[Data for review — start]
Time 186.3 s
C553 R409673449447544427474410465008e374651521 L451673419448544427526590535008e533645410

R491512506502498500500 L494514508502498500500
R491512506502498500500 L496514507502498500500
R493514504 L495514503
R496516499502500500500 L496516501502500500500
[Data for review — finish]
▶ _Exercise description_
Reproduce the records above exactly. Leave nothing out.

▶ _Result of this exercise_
Time 186.3 s
C553 R409673449447544427474410465008e374651521 L451673419448544427526590535008e533645410

R491512506502498500500 L494514508502498500500
R491512506502498500500 L496514507502498500500
R493514504 L495514503
R496516499502500500500 L496516501502500500500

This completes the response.